Quel giorno, insieme a lei, c’erano la nonna e la sorella. Lei, rimasta orfana di madre, insieme a ben 11 fratelli, nutriva in quel voto tutta la fiducia per un futuro migliore. Ricorda ad occhi aperti, ora comodamente seduta sul divano: “Il boato delle bombe durante la guerra, quelle che puntavano sul ponte dell’Oglio… non potrò mai dimenticarlo. Aspettavo il mio primo figlio, Emilio, e la paura era tanta. Paura per lui e per noi, perché durante la guerra nessuno poteva sentirsi al sicuro. Quelle scene, quelle urla sono state il motivo per le quali feci una scelta. Una scelta libera, solo mia, perché mio padre, sebbene filo-monarchico, non influenzò né me né i miei fratelli. Ci lasciò liberi di scegliere. Era uomo giusto”.

L’agitatazione nel tenere in mano quella matita, che doveva disegnare una croce sul foglio, è qualcosa che non si può scordare “neanche alla mia età – dice la 94enne Maria – Era la nostra possibilità perché tutto l’orrore vissuto non tornasse.

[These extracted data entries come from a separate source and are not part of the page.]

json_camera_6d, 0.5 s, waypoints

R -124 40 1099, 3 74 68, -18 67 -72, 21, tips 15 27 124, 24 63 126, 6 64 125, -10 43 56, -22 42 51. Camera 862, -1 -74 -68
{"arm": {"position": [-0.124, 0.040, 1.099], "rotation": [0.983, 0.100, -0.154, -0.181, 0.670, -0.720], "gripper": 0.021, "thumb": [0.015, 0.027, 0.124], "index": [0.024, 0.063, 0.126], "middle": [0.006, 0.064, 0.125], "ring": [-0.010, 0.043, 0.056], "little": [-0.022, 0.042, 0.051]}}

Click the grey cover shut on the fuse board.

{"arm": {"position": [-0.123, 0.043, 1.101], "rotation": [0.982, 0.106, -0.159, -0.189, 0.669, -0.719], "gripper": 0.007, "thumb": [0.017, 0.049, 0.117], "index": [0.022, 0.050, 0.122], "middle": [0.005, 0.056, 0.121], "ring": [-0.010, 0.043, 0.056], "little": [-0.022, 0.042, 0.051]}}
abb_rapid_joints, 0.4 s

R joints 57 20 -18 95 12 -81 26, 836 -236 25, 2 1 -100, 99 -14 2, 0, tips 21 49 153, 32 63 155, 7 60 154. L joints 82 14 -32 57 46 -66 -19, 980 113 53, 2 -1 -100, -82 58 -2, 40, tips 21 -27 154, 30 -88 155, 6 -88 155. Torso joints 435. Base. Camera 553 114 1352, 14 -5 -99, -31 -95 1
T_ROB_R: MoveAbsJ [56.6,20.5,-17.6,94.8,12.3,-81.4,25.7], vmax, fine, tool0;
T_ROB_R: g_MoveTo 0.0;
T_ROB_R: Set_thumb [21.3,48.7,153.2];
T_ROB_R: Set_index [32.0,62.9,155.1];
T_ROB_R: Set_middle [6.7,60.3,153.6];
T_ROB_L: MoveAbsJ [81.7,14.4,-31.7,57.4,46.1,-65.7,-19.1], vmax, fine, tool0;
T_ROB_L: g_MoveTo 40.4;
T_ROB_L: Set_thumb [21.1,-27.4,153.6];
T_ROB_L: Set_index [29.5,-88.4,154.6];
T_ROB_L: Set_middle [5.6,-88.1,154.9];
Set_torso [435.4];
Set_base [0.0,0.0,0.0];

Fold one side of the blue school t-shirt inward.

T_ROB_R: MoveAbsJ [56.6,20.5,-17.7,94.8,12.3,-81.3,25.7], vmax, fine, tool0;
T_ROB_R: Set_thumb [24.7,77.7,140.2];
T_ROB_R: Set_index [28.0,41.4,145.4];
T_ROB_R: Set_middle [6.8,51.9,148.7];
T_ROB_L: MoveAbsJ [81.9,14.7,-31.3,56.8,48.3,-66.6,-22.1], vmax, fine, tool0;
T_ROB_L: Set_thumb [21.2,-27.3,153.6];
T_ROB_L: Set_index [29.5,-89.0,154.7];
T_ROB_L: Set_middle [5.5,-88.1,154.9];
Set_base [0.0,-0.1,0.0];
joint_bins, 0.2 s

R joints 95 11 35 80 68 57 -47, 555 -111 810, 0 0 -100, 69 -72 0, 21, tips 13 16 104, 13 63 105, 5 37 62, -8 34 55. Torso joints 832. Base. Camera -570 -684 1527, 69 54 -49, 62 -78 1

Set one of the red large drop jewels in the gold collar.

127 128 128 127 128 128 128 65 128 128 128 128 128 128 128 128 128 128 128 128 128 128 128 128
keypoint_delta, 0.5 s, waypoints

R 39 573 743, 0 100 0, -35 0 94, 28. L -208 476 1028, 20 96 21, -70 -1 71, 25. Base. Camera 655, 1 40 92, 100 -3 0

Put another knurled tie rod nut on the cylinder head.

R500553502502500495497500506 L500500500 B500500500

Era l’unico modo per garantire ai nostri figli un futuro più sicuro”.
Il tradimento del re fu il motivo che la fece scegliere senza esitazione “di porre quella croce a favore della Repubblica. La sua fuga non meritava altro. Aveva lasciato la sua gente sola, in balia di tutto e tutti. Era un uomo debole, e la sua debolezza pesò sulla vita di tutti noi”.

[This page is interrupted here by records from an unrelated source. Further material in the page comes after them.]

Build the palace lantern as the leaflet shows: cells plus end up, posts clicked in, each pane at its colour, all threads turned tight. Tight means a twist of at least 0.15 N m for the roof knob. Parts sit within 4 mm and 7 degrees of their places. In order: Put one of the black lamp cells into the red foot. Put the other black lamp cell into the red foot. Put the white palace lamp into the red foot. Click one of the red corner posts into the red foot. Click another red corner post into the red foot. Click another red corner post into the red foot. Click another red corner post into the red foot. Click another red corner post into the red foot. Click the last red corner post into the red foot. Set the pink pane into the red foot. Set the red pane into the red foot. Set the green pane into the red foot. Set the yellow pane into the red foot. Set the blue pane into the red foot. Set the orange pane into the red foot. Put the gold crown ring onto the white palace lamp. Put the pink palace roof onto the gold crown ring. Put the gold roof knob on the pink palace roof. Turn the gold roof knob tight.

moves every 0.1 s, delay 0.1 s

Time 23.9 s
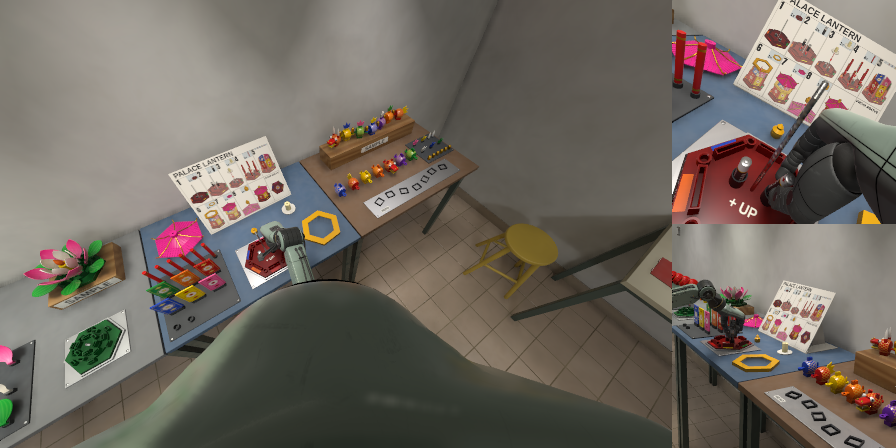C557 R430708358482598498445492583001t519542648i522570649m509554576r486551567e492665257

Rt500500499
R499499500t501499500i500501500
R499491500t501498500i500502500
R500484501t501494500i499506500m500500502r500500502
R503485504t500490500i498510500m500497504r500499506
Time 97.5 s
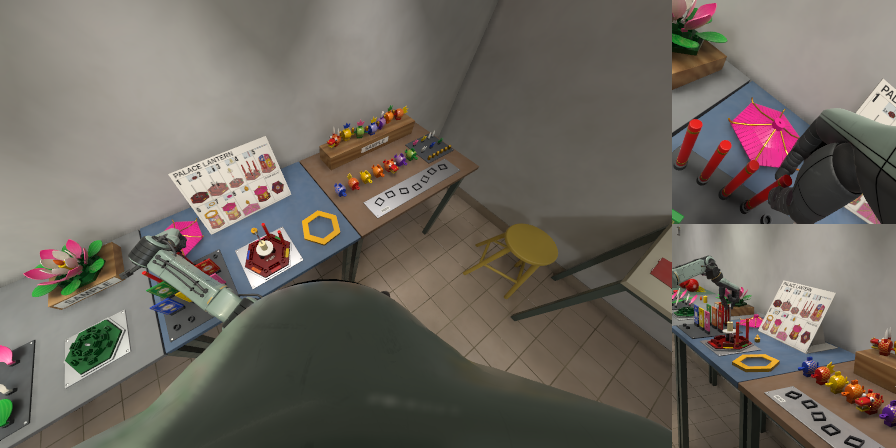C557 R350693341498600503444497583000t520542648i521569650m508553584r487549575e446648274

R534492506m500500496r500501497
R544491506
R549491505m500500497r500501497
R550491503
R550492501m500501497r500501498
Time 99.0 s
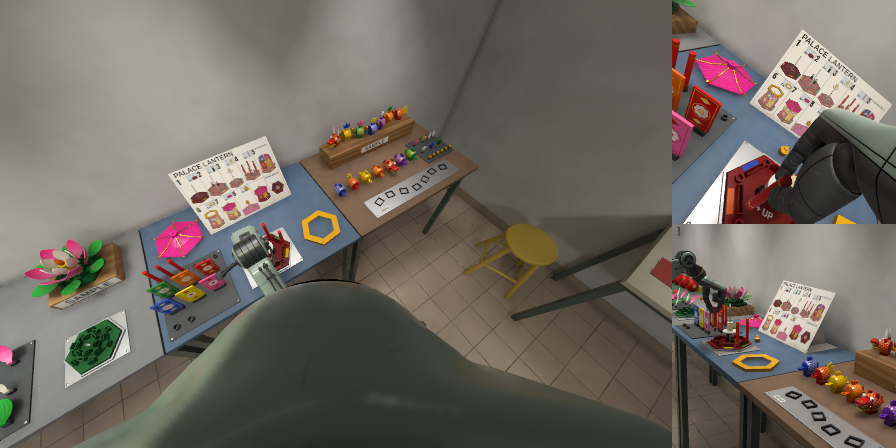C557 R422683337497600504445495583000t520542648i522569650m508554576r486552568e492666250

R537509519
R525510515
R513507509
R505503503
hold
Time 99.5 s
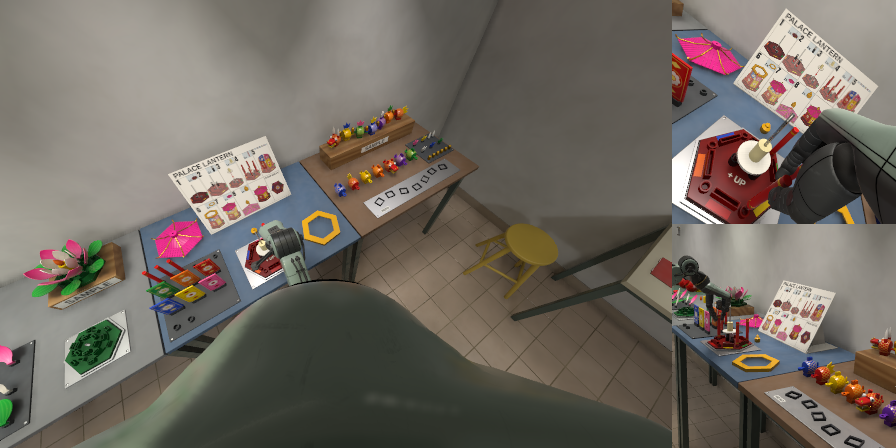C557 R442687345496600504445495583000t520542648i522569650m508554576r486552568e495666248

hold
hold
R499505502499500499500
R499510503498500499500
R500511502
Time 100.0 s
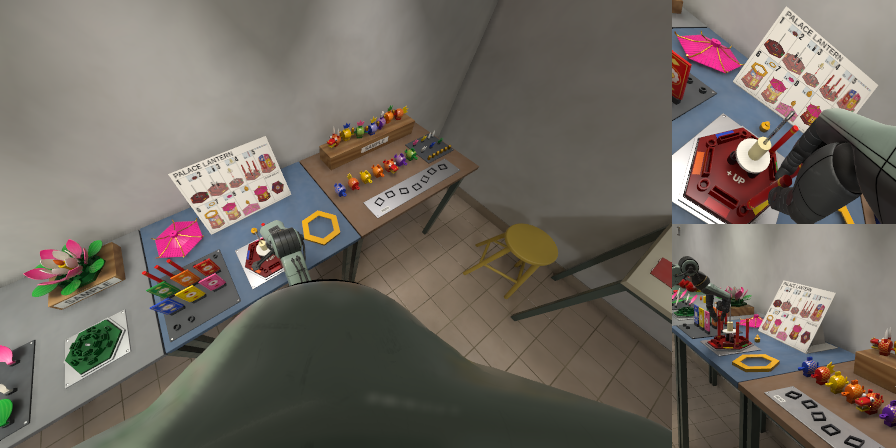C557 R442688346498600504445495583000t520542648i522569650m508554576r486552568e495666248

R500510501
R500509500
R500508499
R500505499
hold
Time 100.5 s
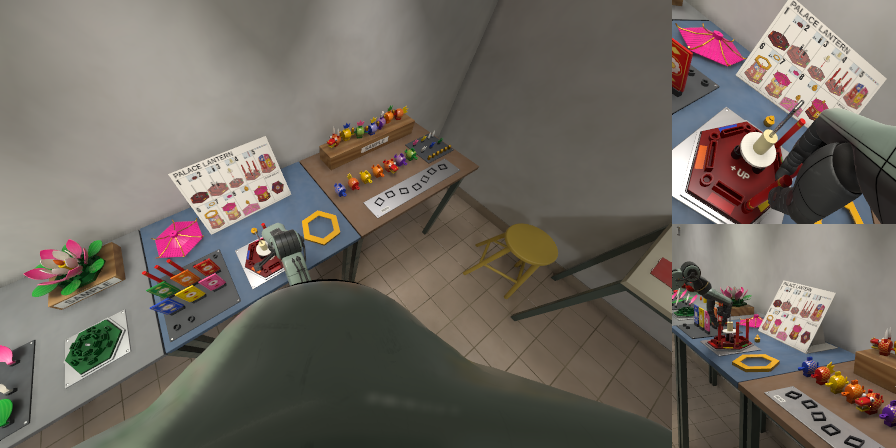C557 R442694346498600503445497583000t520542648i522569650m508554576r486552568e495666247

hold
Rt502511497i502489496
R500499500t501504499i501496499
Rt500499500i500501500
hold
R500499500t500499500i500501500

E da quel 2 giugno di settant’anni orsono Maria Belotti non ha mai mancato di adempiere il proprio dovere di cittadina: “Da quella conquista, che per tanti oggi sembra scontata, non ho perso un’elezione. Votare significa scegliere. Votare è un atto di responsabilità verso noi stessi. In tutti questi anni ho visto tante brutte cose, tante scelte che hanno rovinato la nostra repubblica, ma ogni volta che ho la tessera elettorale in mano, sento che qualcosa può cambiare, anche attraverso di me”.

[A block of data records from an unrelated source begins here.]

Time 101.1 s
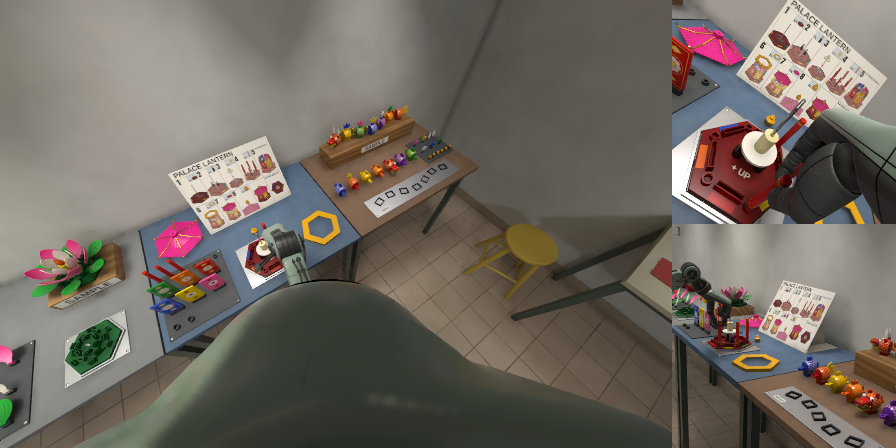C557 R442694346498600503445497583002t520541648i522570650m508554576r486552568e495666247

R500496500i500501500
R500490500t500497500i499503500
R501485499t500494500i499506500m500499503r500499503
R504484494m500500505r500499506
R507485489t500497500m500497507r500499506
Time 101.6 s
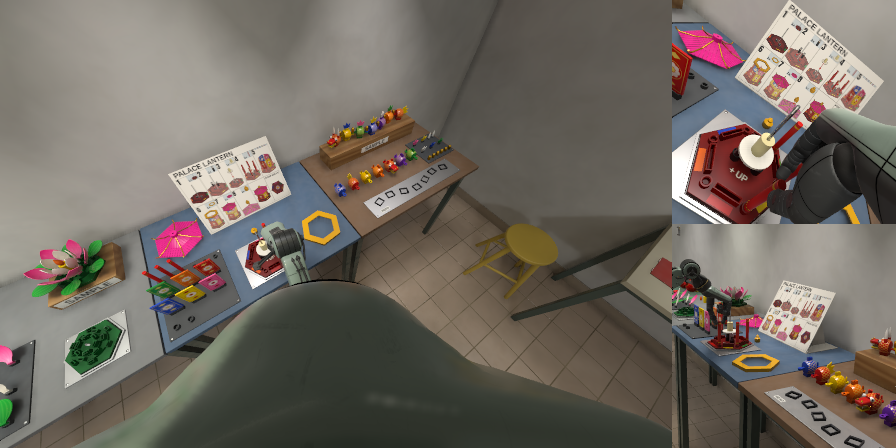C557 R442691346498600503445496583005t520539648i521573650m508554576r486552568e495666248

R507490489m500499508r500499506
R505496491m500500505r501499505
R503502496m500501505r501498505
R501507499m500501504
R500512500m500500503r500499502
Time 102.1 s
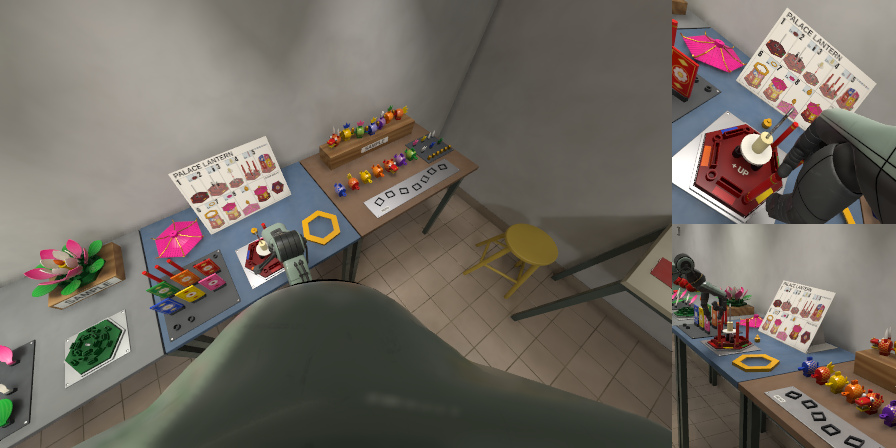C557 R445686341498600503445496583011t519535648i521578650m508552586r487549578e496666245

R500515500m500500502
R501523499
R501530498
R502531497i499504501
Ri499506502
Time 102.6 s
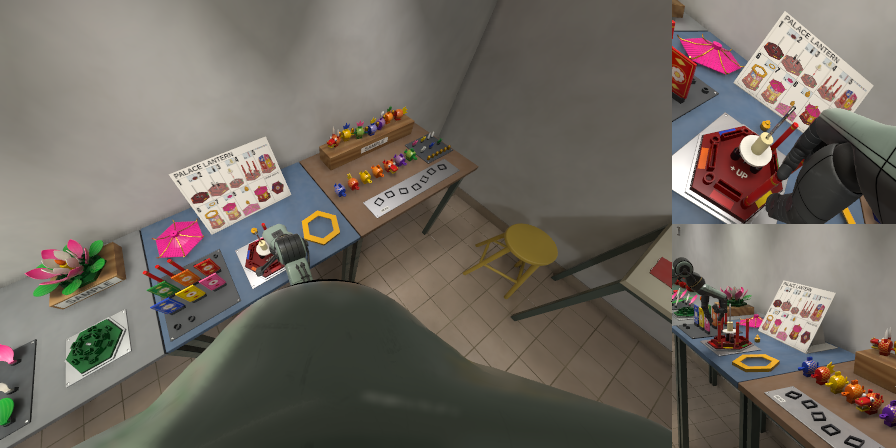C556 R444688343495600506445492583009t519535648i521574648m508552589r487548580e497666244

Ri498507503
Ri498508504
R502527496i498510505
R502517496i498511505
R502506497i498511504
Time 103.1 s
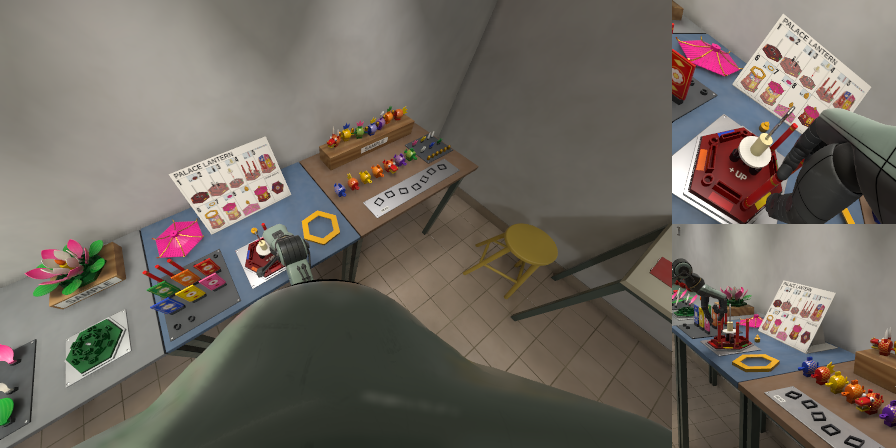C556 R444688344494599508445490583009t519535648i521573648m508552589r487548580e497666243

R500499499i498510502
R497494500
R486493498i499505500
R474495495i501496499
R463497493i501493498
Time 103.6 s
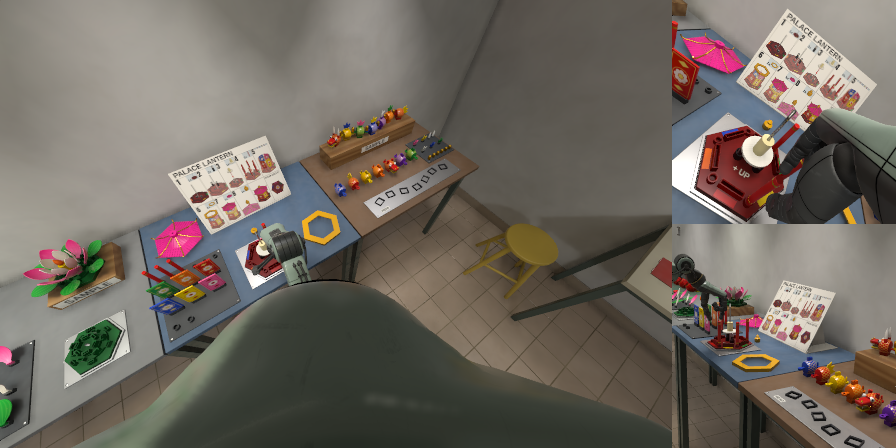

Dall’alto dei suoi 94 anni, un desiderio lo esprime ancora: “Speriamo che le cose cambino, perché non andiamo tanto bene, – dice sorridendo – perché in tutti questi anni ne ho viste di tutti i colori. Siamo partiti con tre partiti, e siamo finiti con… adio, lagom perd“.

Ma qualche amarezza non le impedisce di concludere la conversazione con un’esclamazione sincera: “Viva l’Italia”.